Another one is this: given that you've annotated your program with assertions, write a program which checks if any of the assertions will be violated at runtime. Such a program is sometimes called a model checker, and they can be really useful but they can never be complete, i.e. they sometimes have to answer "I don't know" when the problem gets too hard.

Answer 10

If you're looking for problems that are similar to the traveling salesman problem then I suggest you google for NP-complete problems. This is a class of problems which doesn't have any know efficient solution, meaning an algorithm which computes the result in polynomial time. The intriguing thing with the class of NP problems is that no-one has been able to show that any algorithm for solving them must take exponential time. It's perhaps the biggest unsolved question in computer science.

It should be said though that it is often rather easy to find a solution to an NP problem, the tricky business is to find the optimal solution.

Here's a list of other NP-complete problems:

• Bin packing, how to fill a container so that an optimal number of things fit in it. I know a guy who runs a company which helps shipping companies to pack their ships in the best possible manner. His program doesn't find the best solution but can typically help packing the ships in a smarter manner than what can be done manually.
• SAT solving, showing that a propositional formula is satisfiable. This is a rather theoretical problem but it is used by Intel among other to automatically prove that their circuit designs are correct. SAT solvers are getting pretty good these days and can solve rather big problems rather quickly.
• Scheduling, given a number jobs that need to be done and a number of resources needed to complete these jobs calculate the most efficient way to complete the jobs.
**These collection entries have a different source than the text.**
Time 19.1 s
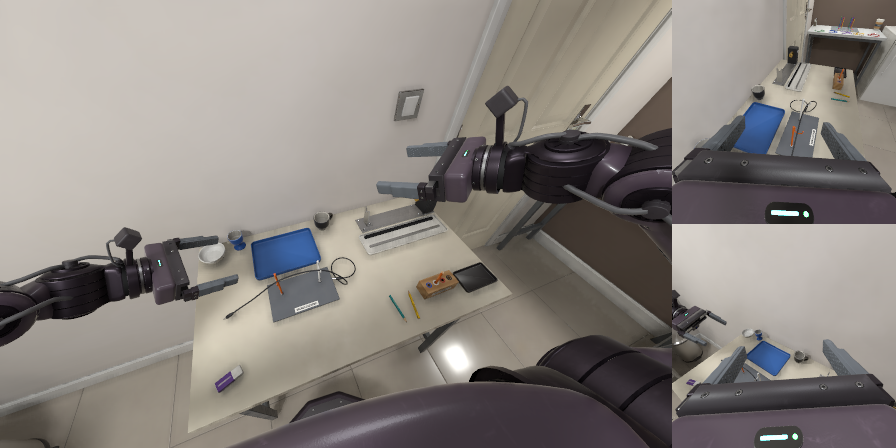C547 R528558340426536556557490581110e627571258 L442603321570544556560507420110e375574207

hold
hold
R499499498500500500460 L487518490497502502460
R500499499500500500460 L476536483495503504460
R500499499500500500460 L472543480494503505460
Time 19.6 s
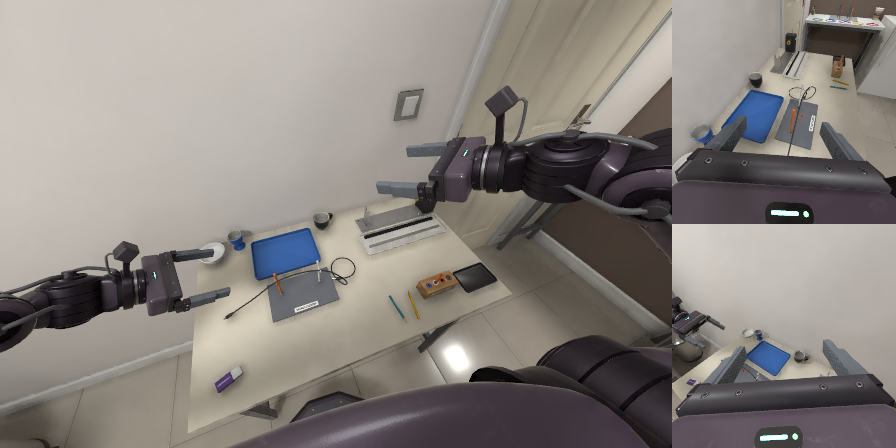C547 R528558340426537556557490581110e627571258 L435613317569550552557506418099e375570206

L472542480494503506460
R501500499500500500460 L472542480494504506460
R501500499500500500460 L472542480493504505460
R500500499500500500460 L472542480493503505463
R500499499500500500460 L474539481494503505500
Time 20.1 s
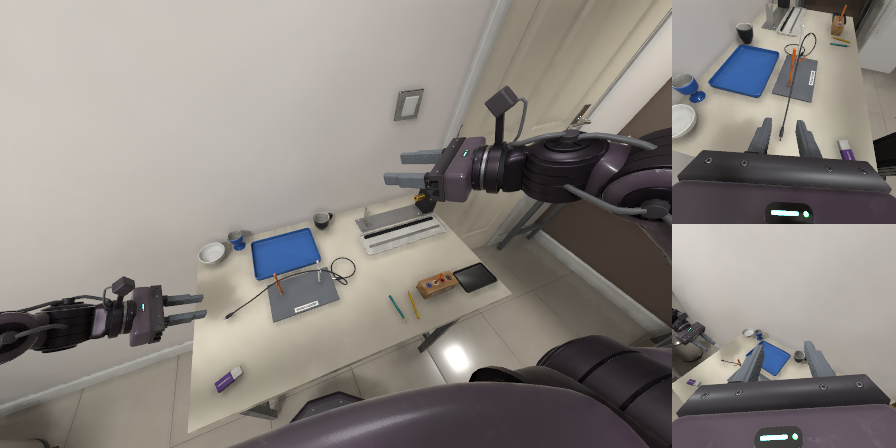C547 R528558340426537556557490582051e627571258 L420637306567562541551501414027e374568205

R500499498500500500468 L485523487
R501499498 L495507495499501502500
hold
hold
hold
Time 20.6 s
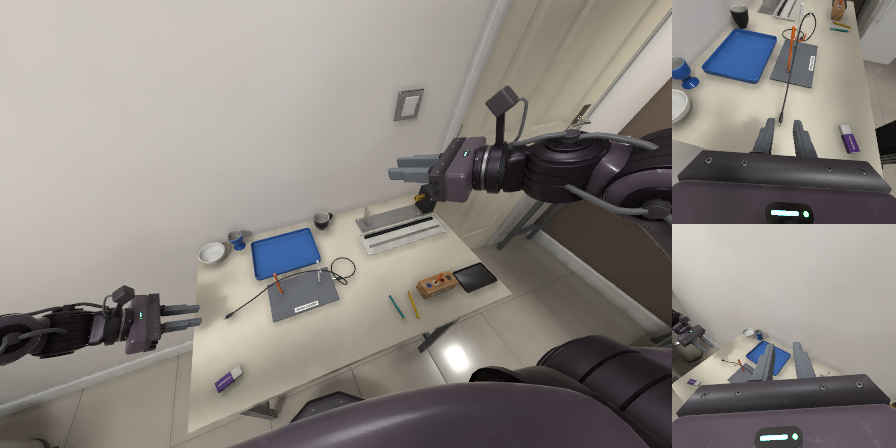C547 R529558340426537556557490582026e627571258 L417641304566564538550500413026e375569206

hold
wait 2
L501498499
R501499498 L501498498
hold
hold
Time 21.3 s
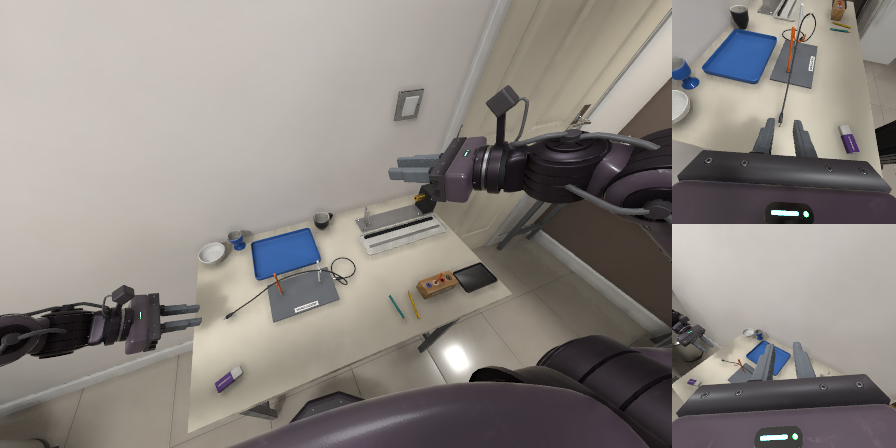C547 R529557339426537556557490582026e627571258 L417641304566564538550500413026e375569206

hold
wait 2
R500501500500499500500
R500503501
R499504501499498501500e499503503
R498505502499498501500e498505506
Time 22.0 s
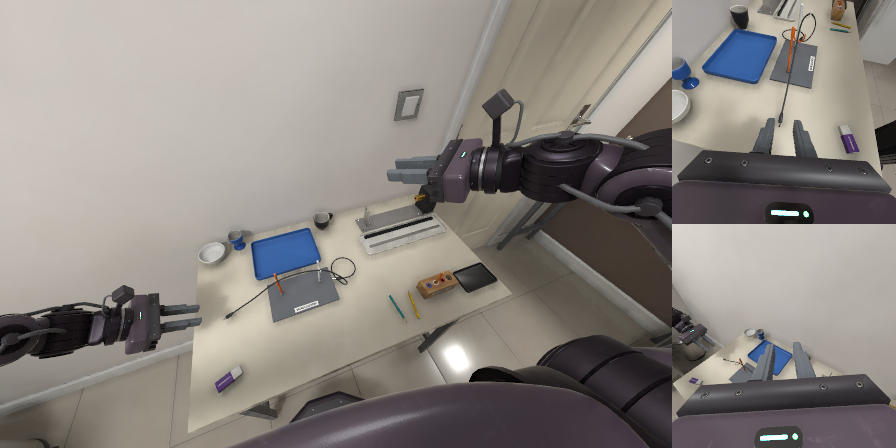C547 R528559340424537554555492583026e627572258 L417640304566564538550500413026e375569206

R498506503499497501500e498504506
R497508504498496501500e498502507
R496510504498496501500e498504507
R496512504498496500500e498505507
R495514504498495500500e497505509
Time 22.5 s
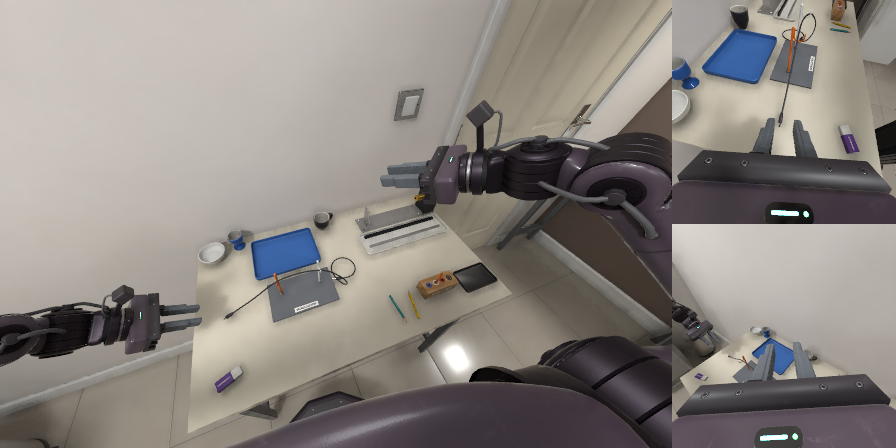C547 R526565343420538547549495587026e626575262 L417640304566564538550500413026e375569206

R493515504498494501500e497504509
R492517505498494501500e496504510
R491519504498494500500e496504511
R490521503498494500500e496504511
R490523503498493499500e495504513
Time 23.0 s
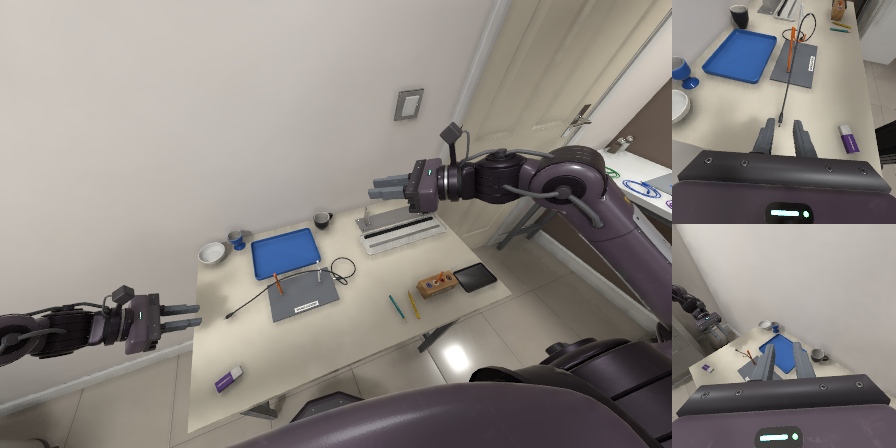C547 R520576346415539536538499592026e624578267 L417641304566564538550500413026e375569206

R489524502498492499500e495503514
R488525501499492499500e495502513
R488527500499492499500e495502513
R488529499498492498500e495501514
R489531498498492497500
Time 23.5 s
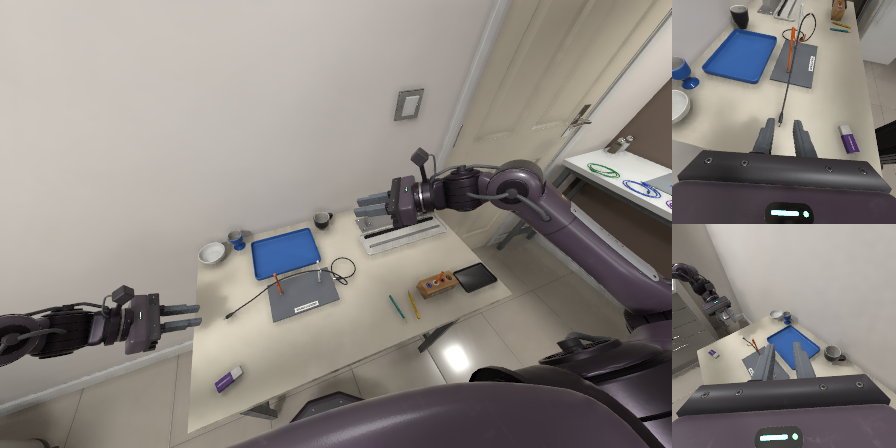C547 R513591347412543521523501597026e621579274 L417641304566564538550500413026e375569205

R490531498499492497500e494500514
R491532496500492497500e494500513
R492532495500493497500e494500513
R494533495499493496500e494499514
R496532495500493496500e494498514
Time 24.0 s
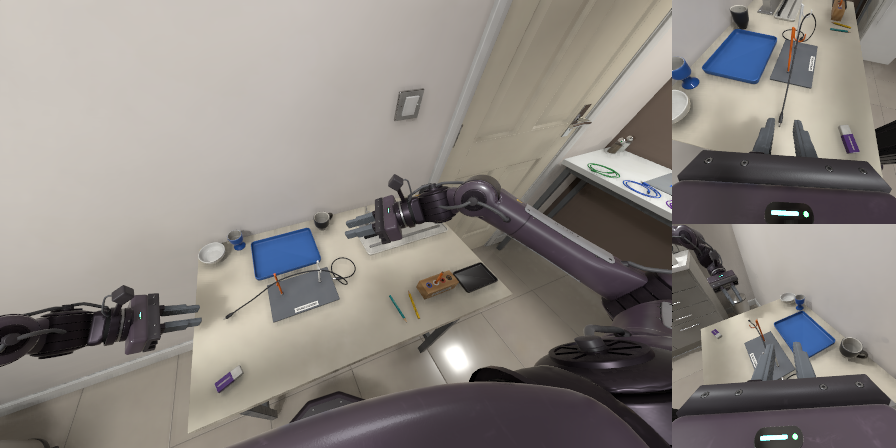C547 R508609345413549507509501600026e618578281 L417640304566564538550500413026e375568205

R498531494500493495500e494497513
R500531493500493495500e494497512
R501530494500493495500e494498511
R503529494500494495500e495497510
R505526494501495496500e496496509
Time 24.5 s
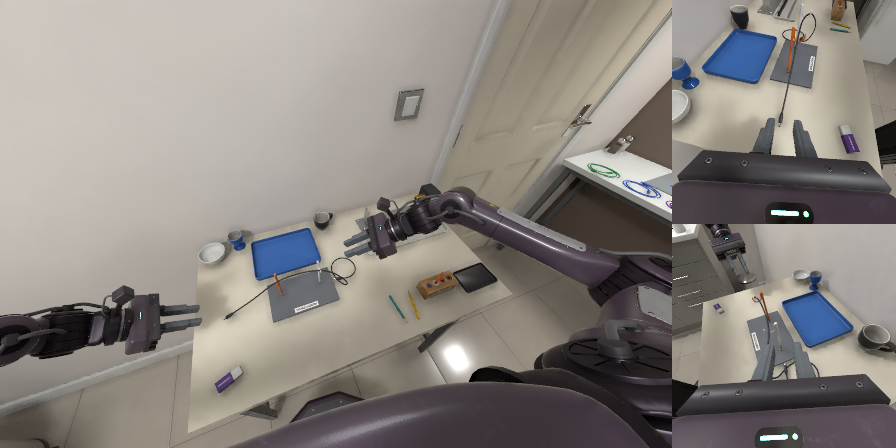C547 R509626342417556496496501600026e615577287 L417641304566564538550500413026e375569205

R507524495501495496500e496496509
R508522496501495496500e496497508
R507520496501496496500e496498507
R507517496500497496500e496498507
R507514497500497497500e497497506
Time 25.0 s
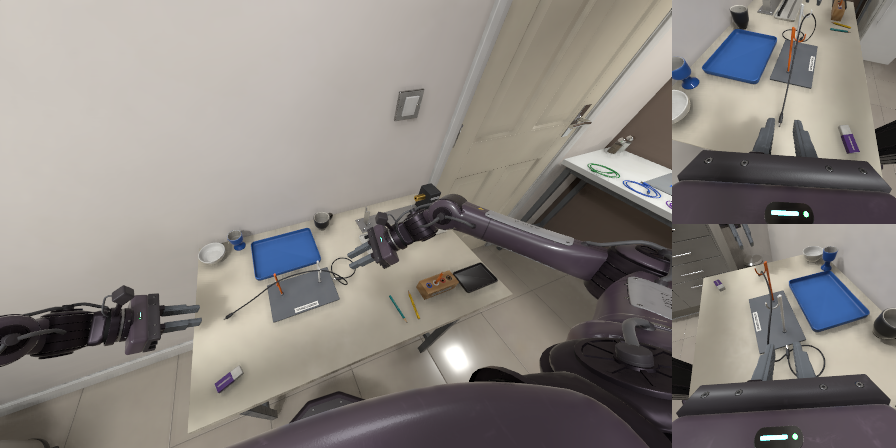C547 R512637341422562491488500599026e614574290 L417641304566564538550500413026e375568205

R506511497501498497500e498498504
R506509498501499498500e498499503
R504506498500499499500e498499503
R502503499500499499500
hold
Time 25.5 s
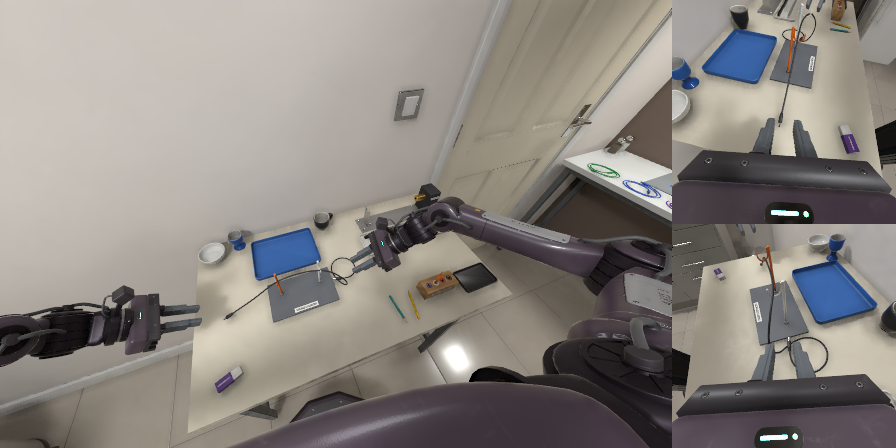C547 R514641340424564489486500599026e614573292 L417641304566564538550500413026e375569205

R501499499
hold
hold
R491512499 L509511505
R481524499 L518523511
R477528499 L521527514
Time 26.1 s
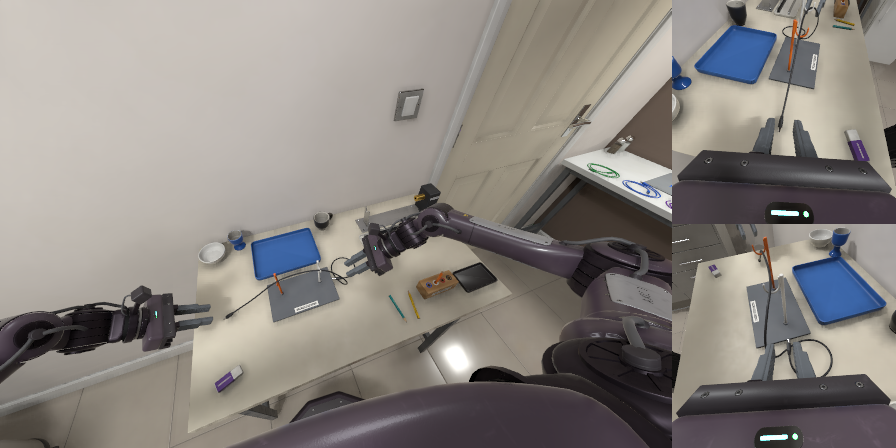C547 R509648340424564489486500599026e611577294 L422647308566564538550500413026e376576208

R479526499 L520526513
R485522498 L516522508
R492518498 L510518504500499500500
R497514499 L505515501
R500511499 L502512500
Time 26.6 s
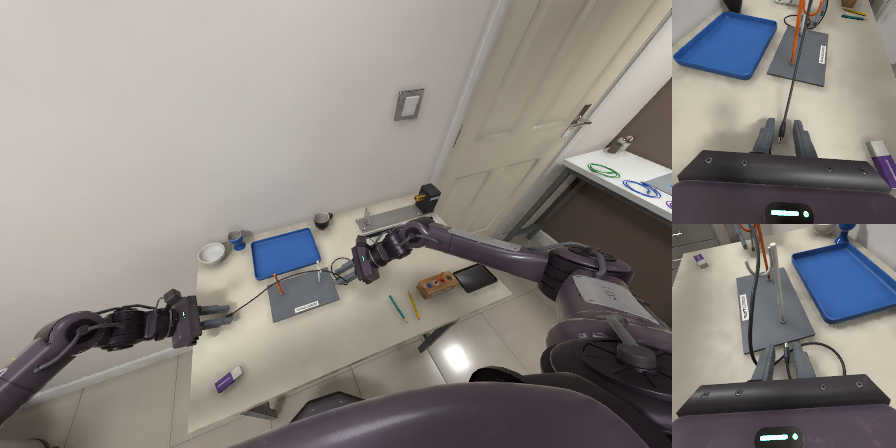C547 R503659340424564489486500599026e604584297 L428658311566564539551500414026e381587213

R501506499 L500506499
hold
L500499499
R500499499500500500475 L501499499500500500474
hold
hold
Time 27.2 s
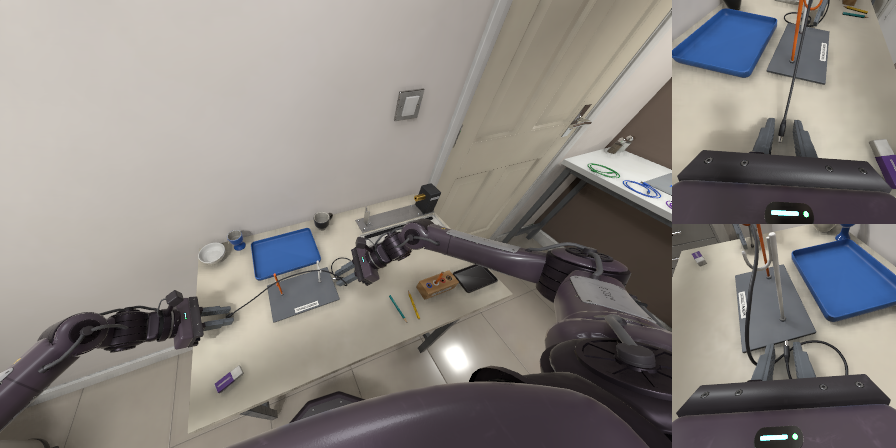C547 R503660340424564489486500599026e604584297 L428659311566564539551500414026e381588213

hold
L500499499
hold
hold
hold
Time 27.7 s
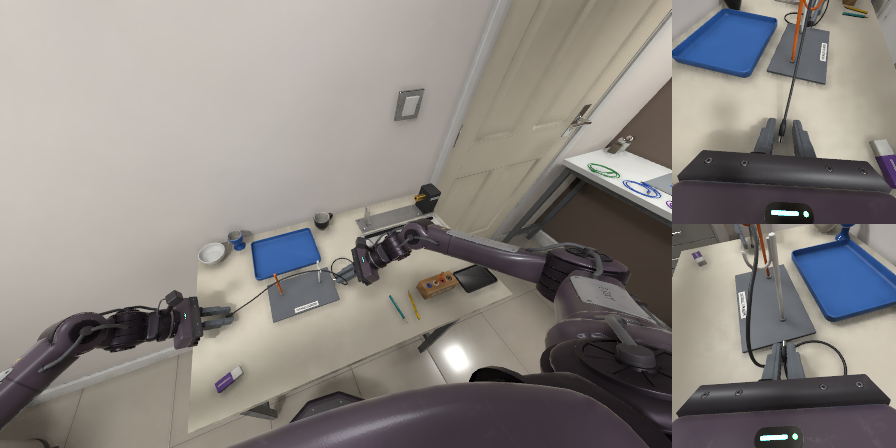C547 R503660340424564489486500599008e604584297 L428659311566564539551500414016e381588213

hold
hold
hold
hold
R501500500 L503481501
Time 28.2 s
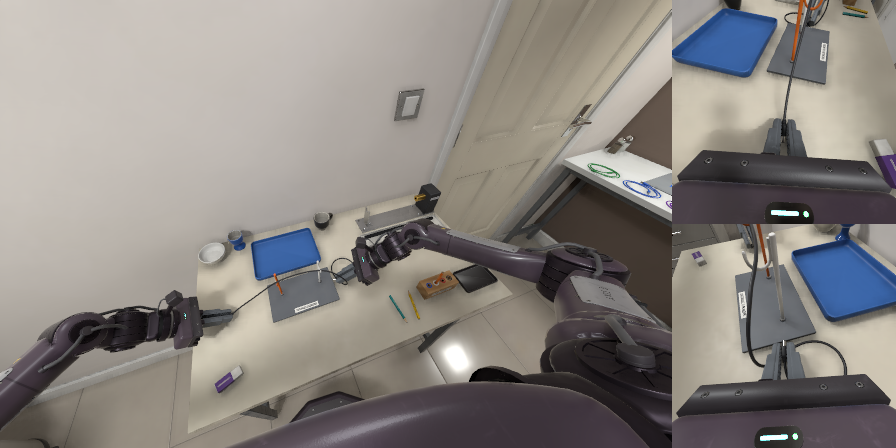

Airliners have to solve this problem a lot since they have their resources, personnel and planes, which they want to use as efficiently as possible while still servicing all the flights. Companies like Jeppesen have programs for optimizing this.
• Graph colouring. Take an undirected graph and try to color every node such that no two adjacent nodes that are connected by an edge have the same color. The goal is to use as few colors as possible. This is used by compilers to assign registers to local variables. The better the graph coloring algorithm, the more variable get put in registers instead of being in memory.

I could go on but I think most other problems I know are rather theoretical. You'd be better off googling by yourself.

Answer 11

Actually, NP-complete problems, like the Traveling Salesman, are hard to solve in general, but a specific instance (or even most instances of them in some domain [eg compiling Haskell code]) may be easy to solve!

There are a lot of problems that are, in theory, incredibly difficult – but because the difficult cases are very rare and rather contrived, they’re actually very easy to solve. Two examples of this that I find particularly interesting are both NP complete. Type checking in Haskell is one of them: in fact, the general type inference in Haskell is worse that NP complete: the type validation is NP-complete; type inference is NP-hard. But on real code, it’s effectively approximately linear. The other one is a logic problem called 3-SAT. I once attended a great talk by a guy named Daniel Jackson, talking about a formal specification language he’d designed called Alloy. Alloy reduces its specification checking to 3-SAT. Dan explained this saying: “The bad news is, analyzing Alloy specifications is 3-SAT, so it’s exponential and NP-complete. But the good news is that analyzing Alloy specifications is 3-SAT, so we can solve it really quickly

— MarkCC

Answer 12

Trying to find a dev who is happy with the code they've written!

Answer 13

Post Correspondence Problem:

Given two lists of words (a1, a2, .., an) and (b1, b2, .., bn), find a sequence of indices so that the concatenated words are equal.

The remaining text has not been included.